Gallivan and VDHR archaeologist Randolph Turner gave overviews of the discovery and excavation of Werowocomoco. Turner noted that his first visit to the site was in the 70s, while Gallivan recognized his fellow members of the Werowocomo Research Group, which includes Turner and archaeologists Thane Harpole, Dave Brown and Danielle Moretti-Langholtz, director of the American Indian Resource Center at William & Mary.
Gallivan gave a rundown of the archaeological discoveries at Werowocomoco, highlighted by evidence of a large longhouse that he believes was the residence of Chief Powhatan himself. He explained that archaeological evidence such as carbon dating of posthole remains, the age and the size—roughly four times the size of a normal Indian house of the period— corresponded with Colonial-era descriptions of the house.

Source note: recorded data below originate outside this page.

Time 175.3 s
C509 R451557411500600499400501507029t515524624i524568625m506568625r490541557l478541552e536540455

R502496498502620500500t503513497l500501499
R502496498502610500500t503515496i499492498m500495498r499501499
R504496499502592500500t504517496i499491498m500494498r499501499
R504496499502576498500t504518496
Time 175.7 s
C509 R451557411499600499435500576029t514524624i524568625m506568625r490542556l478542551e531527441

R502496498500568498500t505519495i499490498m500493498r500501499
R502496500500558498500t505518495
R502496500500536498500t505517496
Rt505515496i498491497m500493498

“Chief Powhatan received the Jamestown colonists several times in a house very much like this one,” Gallivan said. “John Smith’s legendary rescue by Pocahontas evidently occurred there. Of course the story of Pocahontas’s rescue of John Smith has become part of the American origin myth. In fact, we don’t know whether the rescue story truly happened—but if it did occur, it probably took place within this house.”

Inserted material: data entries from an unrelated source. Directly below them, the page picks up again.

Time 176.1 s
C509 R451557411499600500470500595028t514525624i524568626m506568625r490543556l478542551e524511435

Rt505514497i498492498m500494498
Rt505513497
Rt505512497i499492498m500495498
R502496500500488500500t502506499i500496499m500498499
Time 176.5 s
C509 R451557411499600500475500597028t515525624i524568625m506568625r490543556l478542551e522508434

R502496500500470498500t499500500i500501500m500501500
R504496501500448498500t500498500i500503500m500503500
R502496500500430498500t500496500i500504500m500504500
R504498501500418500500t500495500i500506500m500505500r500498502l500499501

He went on to say that his investigations have led him to understand that Werowocomoco is more important than a location for part of the Pocahontas myth. Gallivan noted that site is greater than Powhatan himself. The city was a place of power for hundreds of years before the birth of Wahunsenacawh, Powhatan’s real name.

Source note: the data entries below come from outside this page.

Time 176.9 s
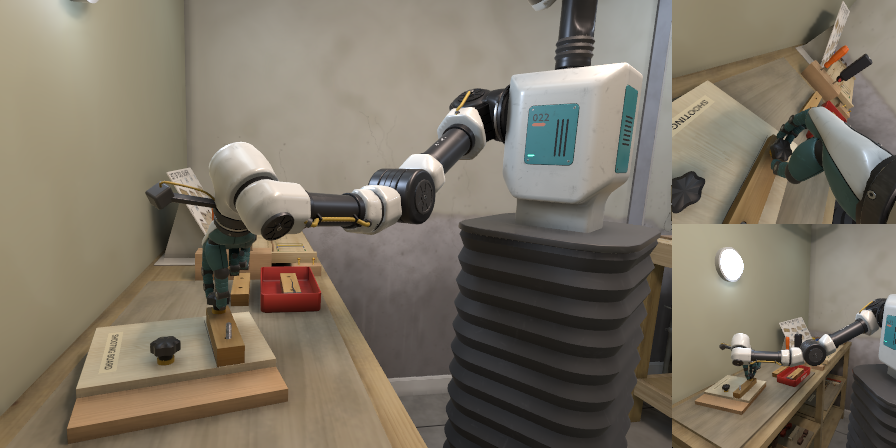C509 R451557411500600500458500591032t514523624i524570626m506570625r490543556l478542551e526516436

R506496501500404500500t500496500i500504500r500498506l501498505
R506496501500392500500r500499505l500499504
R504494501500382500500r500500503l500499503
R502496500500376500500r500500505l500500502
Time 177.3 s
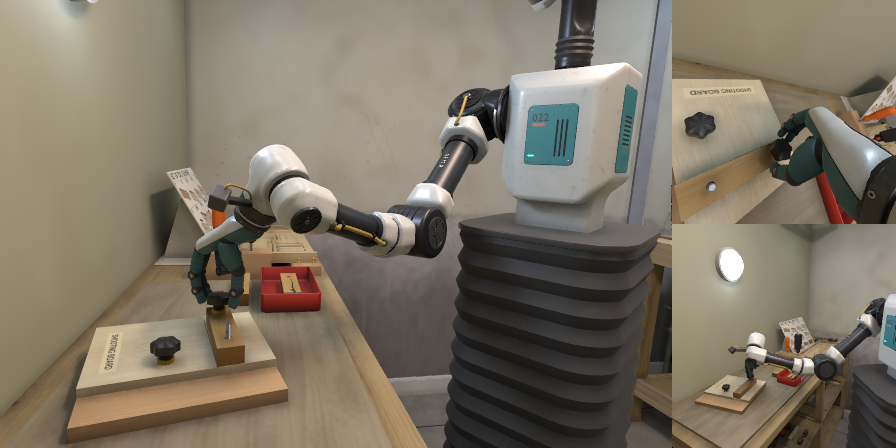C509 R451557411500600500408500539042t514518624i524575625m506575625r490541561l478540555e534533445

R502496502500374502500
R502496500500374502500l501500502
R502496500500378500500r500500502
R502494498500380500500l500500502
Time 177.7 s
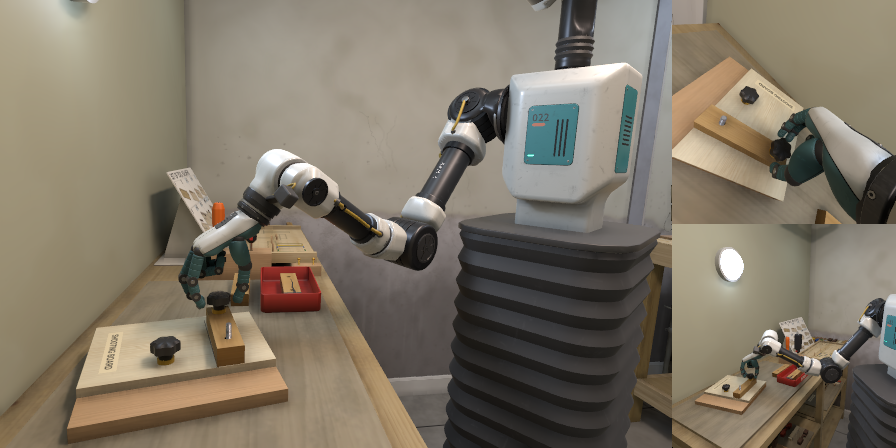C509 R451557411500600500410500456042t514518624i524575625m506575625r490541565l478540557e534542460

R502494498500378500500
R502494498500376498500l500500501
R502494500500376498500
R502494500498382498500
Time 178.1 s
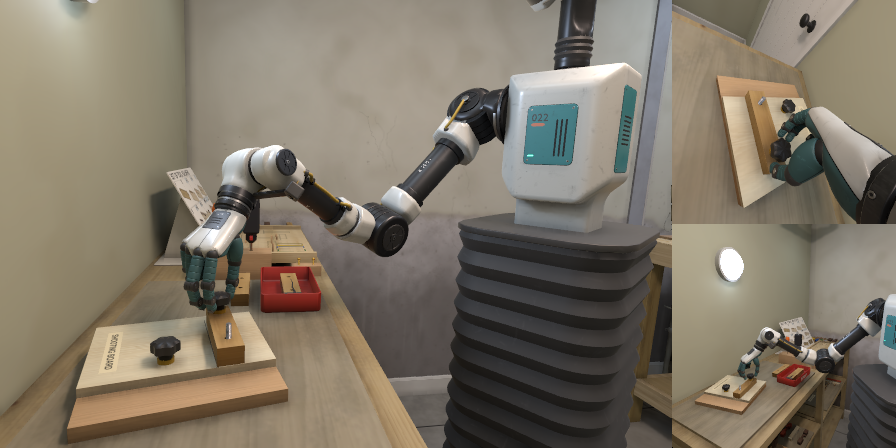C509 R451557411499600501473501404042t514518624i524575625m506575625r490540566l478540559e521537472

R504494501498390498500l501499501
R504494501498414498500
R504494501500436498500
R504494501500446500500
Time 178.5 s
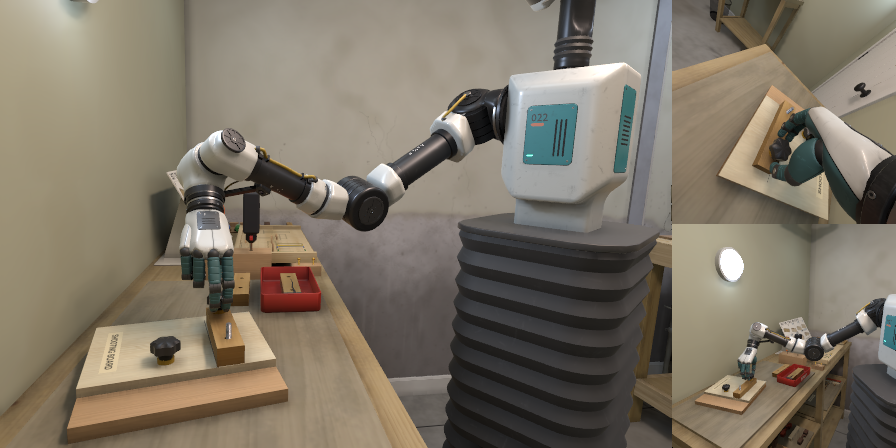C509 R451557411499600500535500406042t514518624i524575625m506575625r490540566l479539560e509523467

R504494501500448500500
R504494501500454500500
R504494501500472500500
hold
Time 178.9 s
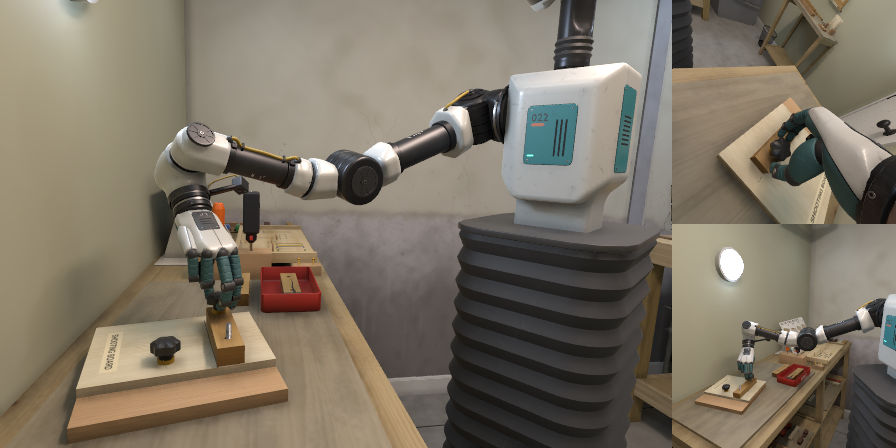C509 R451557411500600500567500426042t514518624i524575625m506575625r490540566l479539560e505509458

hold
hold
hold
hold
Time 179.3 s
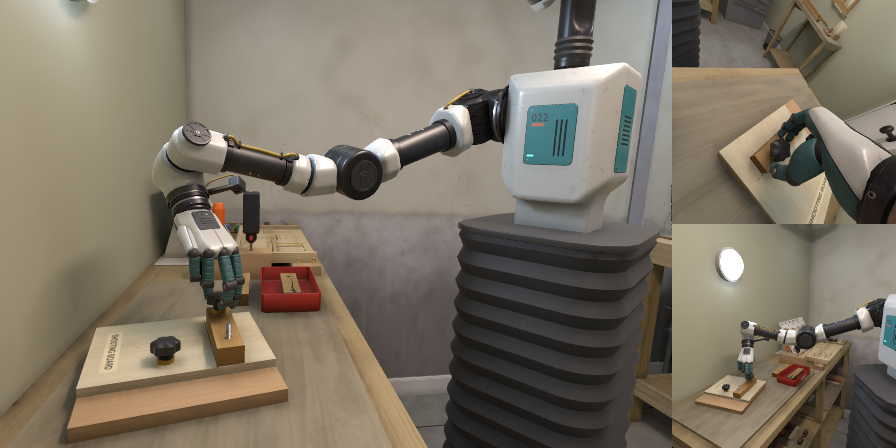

The Virginia officials—which included Virginia State Senator Tommy Norment and Virginia House Delegates M. Keith Hodges and Douglas Domenech, Virginia’s secretary of natural resources—all spoke of the historical and cultural importance of Werowocomoco, as did DHR Director Kathleen Kilpatrick, who brokered the conservation easement with the Ripleys. Wittman drew applause from all Virginians in the overflow crowd—Indian and non-Indian alike—when he called for advancement of federal recognition of the Virginia tribes.
“We have a moral obligation,” he said, “to make this happen.”
McDonnell said that the ceremony marked a wonderful day in the 406-year history of Virginia, as dated from the landing at Jamestown.
“But the chiefs that are here, the seven of them, know it goes back for hundreds and perhaps thousands of years before that,” he said, nodding to the front row, where the Powhatan tribes were represented by their leaders, including Chief Kevin Brown, of the Pamunkey; Chief Mark “Falling Star” Custalow, of the Mattaponi; the Chickahominy’s Stephen R. Adkins; Gene “Pathfollower” Adkins, of the Chickahominy Eastern Division; Chief G. Anne Richardson, of the Rappahannock; and Chief Kenneth Adams of the Upper Mattaponi. Members of the Nansemond were also present, although Chief Barry Bass was unable to attend.
The governor asked the gathering of more than 300 to try to become attuned to the sense of place of the site on what we now call Purtan Bay.
“Can you sense, as you sit here on the banks of this beautiful river, Chief Powhatan going out with members of his tribe to visit one of those 30-some tribes that he was responsible for, from this cultural and economic center?” Governor McDonnell asked. “Can you kinda see John Smith coming off the boat to have his one and only meeting with the chief back in December of 1607?”
The site was identified in 2003 as the political center of Powhatan’s extensive Tidewater chiefdom, which stretched from the Potomac to south of the James and from the Eastern Shore to the fall line near today’s I-95. Since 2003, archaeological work by Gallivan and others has confirmed the site’s identity as Werowocomoco.